Joaquín Berao es uno de los representantes más importantes de la joyería de alta gama en España. Y méritos para serlo, le sobran. Por muchos motivos sus creaciones siempre han captado mi atención, así como la de su muy numerosa clientela dentro y fuera de España. Claro que no se destaca solamente como joyero, sino que también lo hace en un arte tan hermanado con la joyería como lo es la escultura. Sus obras también se exhiben en sus locales, con un especial destaque.

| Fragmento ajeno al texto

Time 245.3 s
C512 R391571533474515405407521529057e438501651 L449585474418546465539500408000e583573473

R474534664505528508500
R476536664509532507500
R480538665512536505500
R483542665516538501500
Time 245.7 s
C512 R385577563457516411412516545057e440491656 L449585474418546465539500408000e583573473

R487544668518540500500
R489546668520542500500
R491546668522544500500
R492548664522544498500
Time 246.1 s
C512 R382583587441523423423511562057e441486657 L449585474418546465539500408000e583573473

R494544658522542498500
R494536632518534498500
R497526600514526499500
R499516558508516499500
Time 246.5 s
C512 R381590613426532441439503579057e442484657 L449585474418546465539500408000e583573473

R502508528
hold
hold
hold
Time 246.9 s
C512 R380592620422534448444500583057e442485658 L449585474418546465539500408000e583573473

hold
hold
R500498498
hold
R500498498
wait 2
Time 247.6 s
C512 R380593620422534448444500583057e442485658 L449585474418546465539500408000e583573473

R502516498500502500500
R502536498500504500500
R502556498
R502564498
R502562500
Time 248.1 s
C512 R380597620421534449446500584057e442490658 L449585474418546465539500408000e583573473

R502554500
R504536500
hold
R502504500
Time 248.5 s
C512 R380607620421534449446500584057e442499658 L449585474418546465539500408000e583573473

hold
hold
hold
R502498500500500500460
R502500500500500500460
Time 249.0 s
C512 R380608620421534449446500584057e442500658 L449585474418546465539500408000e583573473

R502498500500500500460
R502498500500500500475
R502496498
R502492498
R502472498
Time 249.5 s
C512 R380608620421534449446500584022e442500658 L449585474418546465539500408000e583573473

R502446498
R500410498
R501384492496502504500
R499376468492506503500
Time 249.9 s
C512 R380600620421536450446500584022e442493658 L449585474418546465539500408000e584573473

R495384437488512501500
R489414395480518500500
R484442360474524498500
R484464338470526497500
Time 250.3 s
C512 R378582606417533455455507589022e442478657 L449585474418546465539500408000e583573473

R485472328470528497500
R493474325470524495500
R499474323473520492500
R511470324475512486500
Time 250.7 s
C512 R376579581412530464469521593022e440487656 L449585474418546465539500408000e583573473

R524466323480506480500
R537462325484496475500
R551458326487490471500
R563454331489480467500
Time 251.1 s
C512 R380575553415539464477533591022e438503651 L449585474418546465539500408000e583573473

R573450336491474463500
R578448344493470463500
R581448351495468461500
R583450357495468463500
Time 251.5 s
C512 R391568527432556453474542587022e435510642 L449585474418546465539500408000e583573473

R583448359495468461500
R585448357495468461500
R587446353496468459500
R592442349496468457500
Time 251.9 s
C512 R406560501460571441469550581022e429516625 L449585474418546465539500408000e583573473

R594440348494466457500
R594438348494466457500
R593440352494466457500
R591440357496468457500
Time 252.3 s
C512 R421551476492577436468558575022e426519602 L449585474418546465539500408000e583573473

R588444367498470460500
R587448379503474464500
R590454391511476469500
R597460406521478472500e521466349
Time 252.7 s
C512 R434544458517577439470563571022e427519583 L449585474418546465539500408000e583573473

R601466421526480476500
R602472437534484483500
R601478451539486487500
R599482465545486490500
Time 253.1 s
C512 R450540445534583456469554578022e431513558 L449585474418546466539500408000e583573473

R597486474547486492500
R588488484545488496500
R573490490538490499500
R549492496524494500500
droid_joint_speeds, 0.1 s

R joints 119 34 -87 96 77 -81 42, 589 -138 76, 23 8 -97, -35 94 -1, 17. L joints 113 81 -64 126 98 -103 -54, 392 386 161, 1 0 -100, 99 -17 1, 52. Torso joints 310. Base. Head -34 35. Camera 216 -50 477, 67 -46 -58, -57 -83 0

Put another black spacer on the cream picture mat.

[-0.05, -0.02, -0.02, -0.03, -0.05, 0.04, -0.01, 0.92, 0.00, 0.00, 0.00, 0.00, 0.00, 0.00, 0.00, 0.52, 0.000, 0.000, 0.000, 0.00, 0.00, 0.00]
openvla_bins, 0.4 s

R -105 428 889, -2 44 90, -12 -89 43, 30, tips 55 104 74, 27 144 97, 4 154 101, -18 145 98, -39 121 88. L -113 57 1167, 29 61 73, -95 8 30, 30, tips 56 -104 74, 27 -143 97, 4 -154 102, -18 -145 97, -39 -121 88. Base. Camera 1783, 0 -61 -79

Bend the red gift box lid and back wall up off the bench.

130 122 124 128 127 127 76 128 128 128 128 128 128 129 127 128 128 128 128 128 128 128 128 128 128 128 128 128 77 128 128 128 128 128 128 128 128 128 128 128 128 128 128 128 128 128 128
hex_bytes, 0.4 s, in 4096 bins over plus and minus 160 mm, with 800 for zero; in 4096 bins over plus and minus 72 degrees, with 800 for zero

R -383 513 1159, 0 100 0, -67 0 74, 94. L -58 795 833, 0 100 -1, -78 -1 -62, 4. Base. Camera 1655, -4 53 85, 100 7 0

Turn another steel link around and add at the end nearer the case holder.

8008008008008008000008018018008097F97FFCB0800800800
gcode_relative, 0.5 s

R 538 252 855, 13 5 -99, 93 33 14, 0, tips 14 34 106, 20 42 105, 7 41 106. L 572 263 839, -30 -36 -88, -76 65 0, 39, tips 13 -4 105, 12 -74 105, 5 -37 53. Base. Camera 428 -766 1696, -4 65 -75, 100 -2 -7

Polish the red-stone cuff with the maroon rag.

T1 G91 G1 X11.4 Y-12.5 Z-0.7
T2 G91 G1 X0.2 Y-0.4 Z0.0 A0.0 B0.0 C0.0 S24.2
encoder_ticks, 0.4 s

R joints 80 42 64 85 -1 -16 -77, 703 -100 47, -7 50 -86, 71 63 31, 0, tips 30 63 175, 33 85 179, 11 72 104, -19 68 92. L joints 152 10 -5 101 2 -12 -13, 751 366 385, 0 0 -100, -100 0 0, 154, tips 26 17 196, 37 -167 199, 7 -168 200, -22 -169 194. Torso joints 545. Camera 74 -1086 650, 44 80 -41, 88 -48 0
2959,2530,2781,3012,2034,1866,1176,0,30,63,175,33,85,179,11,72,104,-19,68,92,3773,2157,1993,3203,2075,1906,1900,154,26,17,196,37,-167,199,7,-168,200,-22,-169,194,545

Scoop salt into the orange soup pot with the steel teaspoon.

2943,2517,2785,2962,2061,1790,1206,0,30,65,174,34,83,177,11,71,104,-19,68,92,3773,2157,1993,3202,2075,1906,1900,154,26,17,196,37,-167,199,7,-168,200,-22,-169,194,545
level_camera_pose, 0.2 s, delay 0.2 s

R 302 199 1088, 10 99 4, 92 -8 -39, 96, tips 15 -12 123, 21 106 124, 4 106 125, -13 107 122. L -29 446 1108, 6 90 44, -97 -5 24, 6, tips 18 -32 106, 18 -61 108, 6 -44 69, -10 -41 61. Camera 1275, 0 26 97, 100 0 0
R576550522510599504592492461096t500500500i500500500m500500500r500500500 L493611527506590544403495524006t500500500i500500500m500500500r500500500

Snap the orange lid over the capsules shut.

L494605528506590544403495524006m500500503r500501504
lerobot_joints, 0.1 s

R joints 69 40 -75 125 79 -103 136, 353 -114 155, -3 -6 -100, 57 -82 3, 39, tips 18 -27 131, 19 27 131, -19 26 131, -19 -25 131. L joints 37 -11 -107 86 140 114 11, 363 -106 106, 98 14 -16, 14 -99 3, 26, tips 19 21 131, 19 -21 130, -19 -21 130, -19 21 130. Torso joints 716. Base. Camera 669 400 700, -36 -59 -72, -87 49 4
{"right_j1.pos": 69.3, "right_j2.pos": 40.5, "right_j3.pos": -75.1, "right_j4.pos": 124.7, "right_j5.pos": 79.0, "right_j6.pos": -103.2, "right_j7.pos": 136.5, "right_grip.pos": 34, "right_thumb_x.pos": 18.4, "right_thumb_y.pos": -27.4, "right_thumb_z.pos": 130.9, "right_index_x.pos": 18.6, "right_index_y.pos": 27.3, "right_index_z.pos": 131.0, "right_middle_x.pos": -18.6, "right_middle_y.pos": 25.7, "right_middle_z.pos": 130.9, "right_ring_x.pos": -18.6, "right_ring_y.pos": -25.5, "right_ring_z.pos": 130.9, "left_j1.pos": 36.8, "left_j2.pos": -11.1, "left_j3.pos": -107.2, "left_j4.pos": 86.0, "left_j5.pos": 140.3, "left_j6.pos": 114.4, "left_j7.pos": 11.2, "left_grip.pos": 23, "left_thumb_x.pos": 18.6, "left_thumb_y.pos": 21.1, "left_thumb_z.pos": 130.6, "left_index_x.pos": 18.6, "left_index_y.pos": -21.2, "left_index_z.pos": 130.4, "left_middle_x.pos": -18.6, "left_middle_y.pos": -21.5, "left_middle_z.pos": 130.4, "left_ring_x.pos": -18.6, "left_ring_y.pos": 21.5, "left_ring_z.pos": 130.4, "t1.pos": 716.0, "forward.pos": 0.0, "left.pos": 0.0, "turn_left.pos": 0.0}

Uno de los aspectos que más me llama la atención de sus colecciones, es la valentía en correr riesgos. Cuando se trabaja con materiales tan exquisitos como lo hace él (diamantes, oro en todas sus posibilidades, etc.) lo más simple es optar por un prolijo manejo de los mismos y el resultado será casi siempre bueno. Porque es un hecho que se lucen por sí mismos. Basta con un manejo profesional impecable, y se tiene un resultado seguro.
No es la opción que hace Joaquín Berao. Arriesga y mucho en el diseño. Innova y marca tendencia con mucha seguridad. Y los resultados son los mejores, obviamente. En su última colección, Deseo, podemos comprobar todo lo dicho anteriormente.
Los anillos de diamantes con perla son perfectos. La combinación que hemos visto en algunos collares de diamantes negros con oro blanco es el contraste perfecto con un resultado sumamente impactante.
En España Joaquín Berao tiene tiendas en Madrid, Valencia y Barcelona. Su alto nivel lo ha llevado hace ya un tiempo a salir de fronteras. Hay una tienda en Milán, y dos en Japón ( Tokio y Kobe), por cierto, ambos mercados muy competitivos.